Al final llegan a la quinta reseca del padre de Margalida. Detrás de las siluetas de los olivos la casa está a oscuras. Margalida ha mencionado que el padre nunca le habló de su madre luego de la trágica muerte. Nunca le dijo a su propia hija cuál era el color de ojos de la madre, ni ha señalado algo que puedan compartir, como una risa parecida La única foto que Margalida tiene de su madre es en blanco y negro. Su padre le dijo que si hablaba de ella sus propios recuerdos se desvanecerían. “Trata de mantenerla cerca, así su herida no cicatriza”, dice. “Tiene miedo de que si se cierra esa lastimadura, la perderá.”
Sigue siendo, dice, “un acaparador de recuerdos.”
Se pregunta si su marido no está haciendo algo parecido al quejarse de su propio dolor, como una especie de mecanismo para esquivar el suyo, para así, sin percatarse, permanecer su prisionera.
El día anterior, cuando vino a cenar, Margalida reconoció que le gustaría que su padre vendiera la quinta a los alemanes. “Podrían construir otro de esos hoteles de mierda”, dijo con ironía. Un vecino había convencido a Margalida de que un negocio asi sería equivalente a las ganancias de 50 años de venta de pavos en el mercado del pueblo.

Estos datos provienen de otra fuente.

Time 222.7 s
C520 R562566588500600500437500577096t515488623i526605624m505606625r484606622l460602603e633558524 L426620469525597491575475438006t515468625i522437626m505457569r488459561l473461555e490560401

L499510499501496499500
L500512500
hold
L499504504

El viento seco trae un olor fuerte de estiércol. La casa oscura parece embrujada. El parto fue en la casa, le contó Margalida. Mientras mira a través de las ramas deformes de los olivos que enmarcan las ventanas de la casa, se imagina a Margalida de chica, creciendo con un padre devorado por la pena. También imagina a las chicas en el colegio preguntándole dónde estaba su madre, la más atrevida haciendo “Shhhh…” el resto quedándose calladas. Ve al padre de ojos azules, reservado en su dolor, ofreciendo huevos y pavo recién carneado con las palabras “Que vaya bien”, que aproveche. También lo ve colgando la ropa a secar, lavando los platos—discretamente, porque allí todavía es considerado tarea de mujeres, y hay tantas mujeres que quisieran tomar ese lugar—, mientras Margalida es todavía demasiado niña para ayudar, aunque es probable que nunca le hayan salido bien esas tareas.
Se lamenta que Margalida no esté en la casa, le hubiera gustado despedirse de ella. Sus manos están frías, se las refriega, un poco esperando que sus hijos le lean la mente, que sientan su dolor, que no es ni más ni menos que el de cualquiera, por cierto. Se pregunta si ver la casa de Margalida—donde un bebé recibía chirlos de vida mientras una madre se desangraba hasta morir—podría incitar al más mayor de sus hijos a perseguir nuevas definiciones de la tragedia, más allá del diente infectado, o si el más chico mencionará la muerte, la posibilidad de perderla a ella.
Pero acaban de encontrar su pavo preferido.
“Paaaa-vo, paaaa-vo” el más chico lo llama despacio, cariñoso.
“Gggguuuu- gggguuuu- gggguuu” responde el pavo, nervioso.
Este pavo no es como los de su país, gordos y con la cola de plumas en perfecto y coqueto despliegue. Este luce desaliñado y adolece de algo que parece sarna, le faltan plumas. Su perfil negro se mueve entre los yuyos altos.
“Paaaa-vo, paaaa-vo” el más grande susurra, llamándolo una vez más, extendiendo la mano.
“Gggguuuu- gggguuuu- gggguuu”, dice.
Una y otra vez lo repiten, los chicos dicen “Paaaa-vo, paaaa-vo”, en corito, alternándose entre los dos, y el pavo, contento, les devuelve un “Gggguuuu- gggguuuu- gggguuu”, hasta que los tres ríen descontrolados, los estómagos acalambrados, mientras se desploman sobre los yuyos ásperos.